The "Don't Ask, Don't Tell, Don't Pursue" policy was clearly aimed at accommodating gay men and women in the military. In effect, it was intended to bring our nation's armed forces in line with the rest of society, which finds discrimination of virtually every form intolerable. It is self-evident that a person's sexual orientation does not affect that individual's performance in the workplace. At this point in history, our society should not be deprived of the many accomplishments provided by people who happen to be gay. The "Don't Ask, Don't Tell, Don't Pursue" policy was a bow to society's growing recognition of this fact. For the policy to be effective, it has to be implemented in a sensitive, balanced manner. Under the policy as it stands today, gay service members must be permitted to serve their country honorably, so long as they are discrete in pursuing their personal lives.
In conclusion, the court granted McVeigh the preliminary injunction and his discharge was overturned as an "immediate and irreparable injury" to his career and reputation.

== Settlement and impact ==
Clarence Page, writing in the Chicago Tribune, said that the case was "a defining test of the right to privacy in cyberspace and in the military. The military flunked. So did a major on-line service." Arthur Leonard of New York Law School commented: "Every one of these cases that comes to the public's attention reinforces the absurdity of the [DADT] policy, and that can only help us in the long run. It's just a shame some people are turned into martyrs, but it looks as if in this case McVeigh won't be a martyr."
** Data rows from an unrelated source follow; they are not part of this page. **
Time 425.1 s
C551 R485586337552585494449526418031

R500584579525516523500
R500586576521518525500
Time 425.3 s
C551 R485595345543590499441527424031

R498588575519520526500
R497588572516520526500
The parties began negotiating McVeigh's retirement with full benefits. A Defense Department official said: "I think many of us would like to see this case go away." But McVeigh's attorney complained that in the days after Sporkin's ruling the Navy had assigned McVeigh to "supervising people moving trash out of a room that's being renovated." In March, Judge Sporkin was asked to consider if the Navy had violated his order not to take any "adverse action" against McVeigh, who contended that the Navy had not provided him with an assignment commensurate with his rank and experience. As negotiations continued, Defense Secretary Cohen supported the Navy's position in the case and warned Attorney General Janet Reno that any settlement needed to make clear the Clinton administration's full support for DADT.
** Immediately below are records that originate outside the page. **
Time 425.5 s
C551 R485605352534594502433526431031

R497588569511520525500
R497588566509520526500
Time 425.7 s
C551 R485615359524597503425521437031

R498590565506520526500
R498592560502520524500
McVeigh and the Navy agreed to a settlement in June 1998. The Navy did not admit any wrongdoing and agreed not to pursue an appeal. McVeigh was allowed to retire with the rank of Master Chief Petty Officer and full benefits. He commented: "I'm happy that this case has been resolved on my terms. I think that all sailors can take comfort from this. I hope it sends a message that the rules and regulations that are in place need to be followed by the military." His attorney said: "It is the first time, as far as I'm aware, that the Navy has let stand a court decision that it has broken the law in this area. Obviously it has a precedent that can be relied on in the future." The Navy also paid McVeigh's $90,000 in legal expenses.

McVeigh retired from the Navy on July 14, 1998. He said he had been treated well by other service members "with an exception of a few senior officers in the submarine squadron." He concluded: "I think the Navy has been fairly pig-headed. I just got set up and this thing just getting passed up the line and no one stopped to look at it."

In a separate settlement reached months earlier but not announced until McVeigh settled with the Navy, America Online apologized and agreed to pay McVeigh damages for having improperly disclosed his identity. Outside the settlement, AOL announced plans to provide all of its 5,000 customer service representatives with "scenario training" to protect their clients' privacy, and it posted a new version of its privacy policy which was written to be, in the words of one commentator, "understandable to us mere mortals."